Üçüncü safha da aşk ve teslimiyet safhasıdır. Dünyaya ait ümit ve tesellimizden sıyrılıp kurtulmadıkça, ilahi teselli ve tecellinin her şeyi kuşatan etkisini hissedip algılamamız mümkün olmaz. O’nun zaten her şeyi bilen huzurunda ne söylenebilir? İtiraf ediyoruz ki sefalet içindeyiz, hiçten ibaretiz, bizim kendimize ait hiçbir şeyimiz yok. Hiçbir şeye gücümüz yok.
Eğer gerçek anlamda dua etmişseniz, zaten onun tesiri uzun zaman ve günlerce içinizden silinmez. Ve o tesir sizi değiştirir, eskisinden başka biri yapar.
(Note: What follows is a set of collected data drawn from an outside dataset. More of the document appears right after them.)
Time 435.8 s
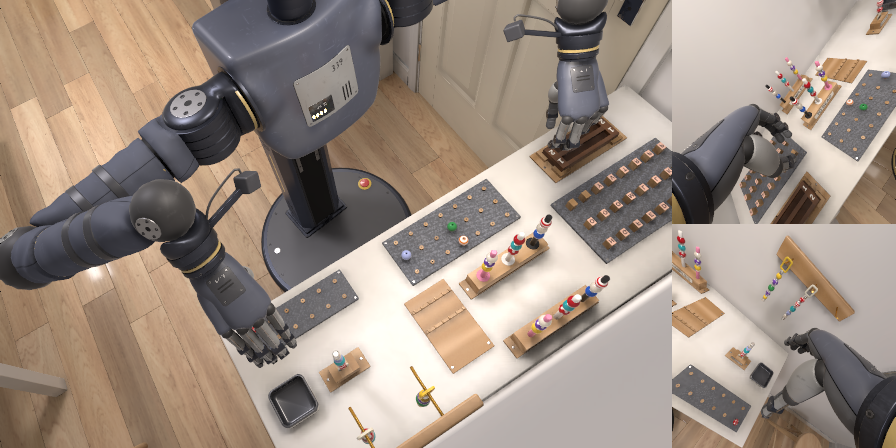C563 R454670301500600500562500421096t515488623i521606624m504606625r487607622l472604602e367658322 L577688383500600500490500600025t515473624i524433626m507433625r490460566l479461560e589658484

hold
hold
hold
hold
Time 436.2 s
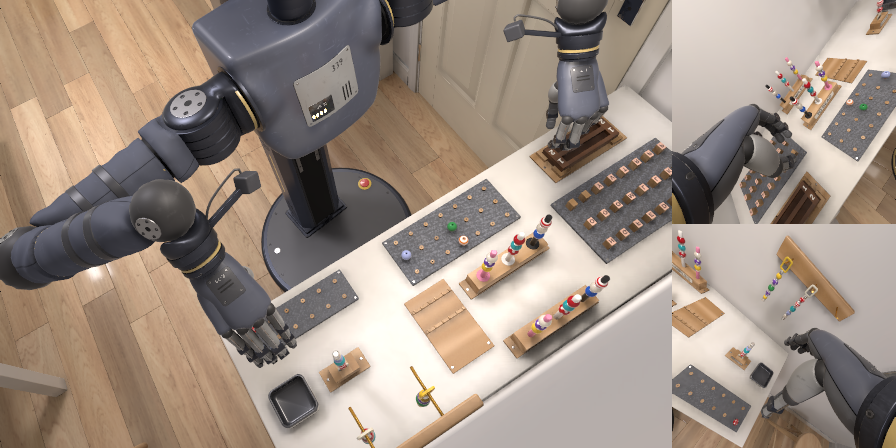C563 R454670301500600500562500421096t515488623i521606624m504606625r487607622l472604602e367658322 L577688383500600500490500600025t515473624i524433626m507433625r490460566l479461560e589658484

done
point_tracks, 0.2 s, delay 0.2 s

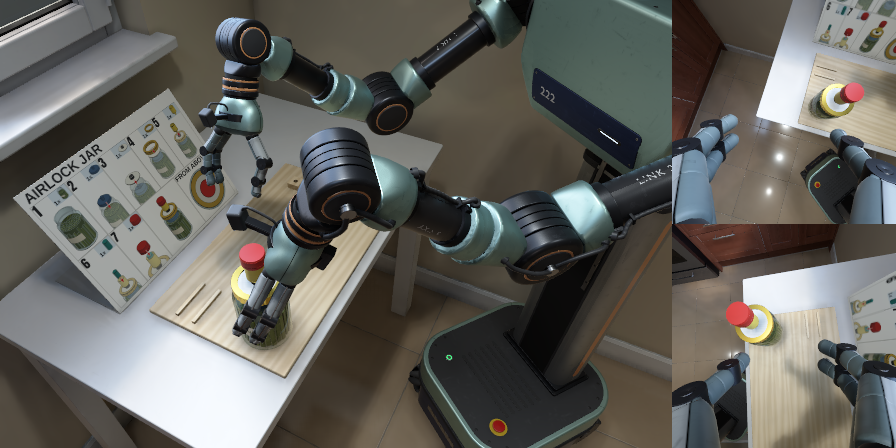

Eğer o değişikliği kendi içinizde hissedebiliyorsanız, bilin ki, o dua kabul olmuştur. Dualarımız hem bize moral verir hem de yüce yaratan katında değer kazandırır.’’ (Nurettin Topçu, Çağdaş bir dervişin Dünyası, Emin Işık. Sahife.170-176)
İşte değerli mütefekkirimiz Nurettin Topçu’nun kaleminden dua ile ilgili farkındalık oluşturabilecek bir içeriğe sahip ifadeleri sizlere aktardım. Siz okuyucuya düşense sükunetle okumak ve ifade ettiği şekilde yaratanımıza dualarımızı sunmaktır.
Yazıyı fazla uzatmadan mevcut ruh halinizle sizi iç dünyanıza bırakıyorum.
Kabul olunan dualarla, Samimiyet ifade eden içtenlikli cümlelerle, teslimiyetli hal ve dilimizle ifade edebildiğimiz kulluklar yaşayabilmeyi Rabbimizden diliyorum.
Sağlık, Huzur ve Afiyetle,
Hoş olun, Hoşça kalın, Allah’a emanet olun.